Continued lessons this week in financial gravity: The Fannie and Freddie situation. I still hold both stocks. I will tell you why:
Under the Bush Administration, there has been a tactical rape and pillaging of Fannie and Freddie. Big fundraisers at the brokerages and banks that compete with both of these GSEs wanted to roll out more of the business in less secure ways. They got their wish, and we now have this massive mess of loans so poorly bundled that it may take years to figure out what they are really worth. These are not Fannie and Freddie loans, mind you. They had to clean up house over the time period that everything was going to hell in a handbasket at Lehman, Citi, and the other places scooping up flaky originations.
Now, the forces, largely hedge funds, that overheated the market, which I told you previously had no business being much over a DOW 12000, are finding points of attack in the bear.
Fannie and Freddie are good shorter targets. Their losses in real terms have been well within the specifications of normal.
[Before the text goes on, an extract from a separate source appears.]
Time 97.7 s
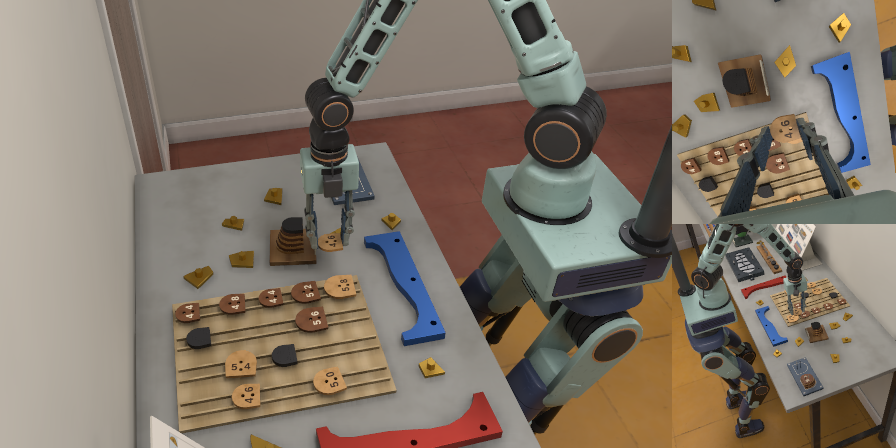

Their leverage leaves them vulnerable, as does their position as GSEs, to shorters. After all, if you're going to short a company, what better than ones so pivotal to the stability of the housing market, that Congress, in an election year, cannot let tank?
Both have tested their recent lows again. On Fannie, 4 and change seems about as much blood as the shorters can wring out of the turnip.
While many Republican "experts" are calling for the government to privatize Freddy and Fannie, and now even a few Dems may be buckling, I would pay heed to what Barney Frank has said in the NYT... These companies are doing what they are supposed to do, and the situation we are in now would have been far worse had the private sector and its unregulated bundling of loans been there instead of Fannie and Freddie.
The government does not want to be in the housing business. Republicans don't want it, and when the mortgage system stablizes, neither do many of the same banks and brokerages who tried to cripple these institutions, because they will need both of them healthy to help take loans off of their books and make new ones.
In spite of the hysteria, the notion of standing by what a GSE means, and backing up the institutions, seems to be more in keeping with the government's pledge to stand behind them. Inviting shareholders into the party, only to say that the GSE label had no value would call into question the full faith and credit of the United States Government, something, which, as deeply as we are in debt to the Chinese, Saudis, and others abroad, would have far greater impact than on just the investors in these companies.
Politics doth make cowards of them all. They will not nationalize. They will rationalize. They will stablize. They will find a few shorters and hang them out to dry, perhaps, to vent common rage on some nice scapegoat.
Share price, not default rates, are Fannie and Freddie's real problem at the moment, along with their leverage position. If the companies can continue to de-leverage to a more acceptable point, and the government can calm trading fears, then they can weather the storm.
This does, however, rely on the kindness of strangers in the Bush governmental structure, one of the more corrupt and inept kingdoms in history. The stewards at the helm may still screw the pooch on this, but I doubt it. Too much at stake.
I really don't want to contemplate the alternative, if I am wrong. If the government nationalizes "private" equity in the name of its GSE guarantee, the wheels will come off of the cart on a lot of other equity classes. Treasuries are suspect, muni bonds with federal guarantees are fundamentally at risk of pillaging, and that mattress may be worth more than your FDIC guarantees.
Financial gravity orbits around fair market values, and perception. Right now perception is depressing the market, and certain issues, far more than it should. Still, though, the Dow is only off marginally from a logical 12,000 orbit point. Matter is neither created nor destroyed. Same with capital. It just sloshes from one side of the boat to the other.
At some point, the market allays its fears of more financials write downs. It will probably happen after enough blood is spilled. Fannie and Freddie are misdirections. If you want to see where the blood hits the water next, look to the far less guaranteed brokerages. I hear that Lehman can't find asset buyers fast enough, and that a Deliverance-style Countrywiding of the firm may be on the horizon.
Couldn't happen to nicer folks, if you ask me.